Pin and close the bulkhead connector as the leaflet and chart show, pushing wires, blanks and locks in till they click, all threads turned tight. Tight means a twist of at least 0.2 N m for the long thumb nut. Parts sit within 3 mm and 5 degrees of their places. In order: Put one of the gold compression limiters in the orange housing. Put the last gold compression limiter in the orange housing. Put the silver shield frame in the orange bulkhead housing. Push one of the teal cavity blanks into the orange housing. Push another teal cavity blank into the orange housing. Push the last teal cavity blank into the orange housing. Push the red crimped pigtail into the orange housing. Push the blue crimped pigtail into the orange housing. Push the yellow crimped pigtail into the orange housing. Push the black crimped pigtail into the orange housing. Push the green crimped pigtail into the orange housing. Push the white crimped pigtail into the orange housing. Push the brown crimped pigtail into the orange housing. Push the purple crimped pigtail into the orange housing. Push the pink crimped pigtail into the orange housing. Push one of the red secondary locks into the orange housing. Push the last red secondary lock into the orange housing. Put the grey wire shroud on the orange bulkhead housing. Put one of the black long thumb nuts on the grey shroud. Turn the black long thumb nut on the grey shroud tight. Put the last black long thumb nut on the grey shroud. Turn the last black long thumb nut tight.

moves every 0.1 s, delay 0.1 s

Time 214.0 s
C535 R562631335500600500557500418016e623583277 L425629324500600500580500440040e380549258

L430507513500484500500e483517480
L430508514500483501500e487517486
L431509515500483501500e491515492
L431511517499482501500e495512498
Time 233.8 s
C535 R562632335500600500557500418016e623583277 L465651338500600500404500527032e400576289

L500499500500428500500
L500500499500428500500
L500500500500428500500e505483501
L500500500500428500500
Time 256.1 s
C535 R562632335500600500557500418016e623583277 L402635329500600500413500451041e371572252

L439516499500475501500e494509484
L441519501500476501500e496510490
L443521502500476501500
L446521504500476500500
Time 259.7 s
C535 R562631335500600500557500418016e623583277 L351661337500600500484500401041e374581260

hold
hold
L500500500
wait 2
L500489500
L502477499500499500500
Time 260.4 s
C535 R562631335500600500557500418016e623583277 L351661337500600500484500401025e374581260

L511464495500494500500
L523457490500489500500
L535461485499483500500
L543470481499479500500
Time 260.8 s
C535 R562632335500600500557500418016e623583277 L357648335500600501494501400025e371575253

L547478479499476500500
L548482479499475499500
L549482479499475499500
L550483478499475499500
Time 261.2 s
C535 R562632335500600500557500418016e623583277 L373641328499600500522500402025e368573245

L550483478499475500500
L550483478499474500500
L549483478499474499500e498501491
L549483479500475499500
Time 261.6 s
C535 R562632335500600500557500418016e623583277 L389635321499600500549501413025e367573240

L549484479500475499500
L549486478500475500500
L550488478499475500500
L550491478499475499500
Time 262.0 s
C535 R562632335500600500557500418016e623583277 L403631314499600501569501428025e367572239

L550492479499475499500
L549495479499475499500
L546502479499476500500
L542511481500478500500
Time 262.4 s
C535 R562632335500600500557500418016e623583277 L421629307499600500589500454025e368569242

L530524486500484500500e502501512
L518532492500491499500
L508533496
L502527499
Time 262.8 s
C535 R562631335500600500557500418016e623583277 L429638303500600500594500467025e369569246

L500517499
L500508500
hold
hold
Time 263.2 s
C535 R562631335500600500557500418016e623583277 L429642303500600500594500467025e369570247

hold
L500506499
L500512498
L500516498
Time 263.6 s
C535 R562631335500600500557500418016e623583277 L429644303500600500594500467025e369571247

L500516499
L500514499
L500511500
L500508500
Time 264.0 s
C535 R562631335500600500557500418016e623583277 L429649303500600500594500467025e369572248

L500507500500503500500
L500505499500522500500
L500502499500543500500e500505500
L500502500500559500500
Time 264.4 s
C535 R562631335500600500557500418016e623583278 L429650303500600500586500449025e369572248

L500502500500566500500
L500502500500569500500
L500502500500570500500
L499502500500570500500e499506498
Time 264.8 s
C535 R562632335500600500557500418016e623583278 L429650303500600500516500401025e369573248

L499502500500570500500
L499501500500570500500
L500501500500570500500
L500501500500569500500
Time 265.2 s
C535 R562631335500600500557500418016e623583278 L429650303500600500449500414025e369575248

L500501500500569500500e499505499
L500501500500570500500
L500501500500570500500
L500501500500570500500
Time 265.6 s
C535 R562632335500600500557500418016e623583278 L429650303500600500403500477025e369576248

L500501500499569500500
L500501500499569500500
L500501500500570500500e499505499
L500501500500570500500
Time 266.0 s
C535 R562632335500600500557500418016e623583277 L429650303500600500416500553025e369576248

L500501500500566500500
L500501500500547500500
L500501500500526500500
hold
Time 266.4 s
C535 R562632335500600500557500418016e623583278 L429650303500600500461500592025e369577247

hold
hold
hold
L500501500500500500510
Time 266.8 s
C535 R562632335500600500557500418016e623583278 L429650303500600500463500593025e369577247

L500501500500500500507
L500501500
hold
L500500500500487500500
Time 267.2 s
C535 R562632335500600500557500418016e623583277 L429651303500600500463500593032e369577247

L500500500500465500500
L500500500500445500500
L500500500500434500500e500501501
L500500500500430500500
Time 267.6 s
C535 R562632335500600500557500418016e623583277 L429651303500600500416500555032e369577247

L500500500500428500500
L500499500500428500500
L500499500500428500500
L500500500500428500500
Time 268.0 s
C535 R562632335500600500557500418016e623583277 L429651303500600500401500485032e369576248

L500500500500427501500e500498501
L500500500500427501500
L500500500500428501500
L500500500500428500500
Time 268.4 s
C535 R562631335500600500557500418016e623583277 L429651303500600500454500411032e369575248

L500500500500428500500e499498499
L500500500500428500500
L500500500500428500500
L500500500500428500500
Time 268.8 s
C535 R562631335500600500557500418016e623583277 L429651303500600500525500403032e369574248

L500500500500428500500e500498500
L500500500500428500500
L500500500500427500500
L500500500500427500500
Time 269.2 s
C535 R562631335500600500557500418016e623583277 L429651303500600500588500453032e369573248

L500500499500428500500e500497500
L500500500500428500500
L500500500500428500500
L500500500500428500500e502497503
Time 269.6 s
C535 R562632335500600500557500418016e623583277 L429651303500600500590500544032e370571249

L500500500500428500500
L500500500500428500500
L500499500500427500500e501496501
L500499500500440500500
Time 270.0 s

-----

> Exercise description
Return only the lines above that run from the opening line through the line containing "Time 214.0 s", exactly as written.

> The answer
Pin and close the bulkhead connector as the leaflet and chart show, pushing wires, blanks and locks in till they click, all threads turned tight. Tight means a twist of at least 0.2 N m for the long thumb nut. Parts sit within 3 mm and 5 degrees of their places. In order: Put one of the gold compression limiters in the orange housing. Put the last gold compression limiter in the orange housing. Put the silver shield frame in the orange bulkhead housing. Push one of the teal cavity blanks into the orange housing. Push another teal cavity blank into the orange housing. Push the last teal cavity blank into the orange housing. Push the red crimped pigtail into the orange housing. Push the blue crimped pigtail into the orange housing. Push the yellow crimped pigtail into the orange housing. Push the black crimped pigtail into the orange housing. Push the green crimped pigtail into the orange housing. Push the white crimped pigtail into the orange housing. Push the brown crimped pigtail into the orange housing. Push the purple crimped pigtail into the orange housing. Push the pink crimped pigtail into the orange housing. Push one of the red secondary locks into the orange housing. Push the last red secondary lock into the orange housing. Put the grey wire shroud on the orange bulkhead housing. Put one of the black long thumb nuts on the grey shroud. Turn the black long thumb nut on the grey shroud tight. Put the last black long thumb nut on the grey shroud. Turn the last black long thumb nut tight.

moves every 0.1 s, delay 0.1 s

Time 214.0 s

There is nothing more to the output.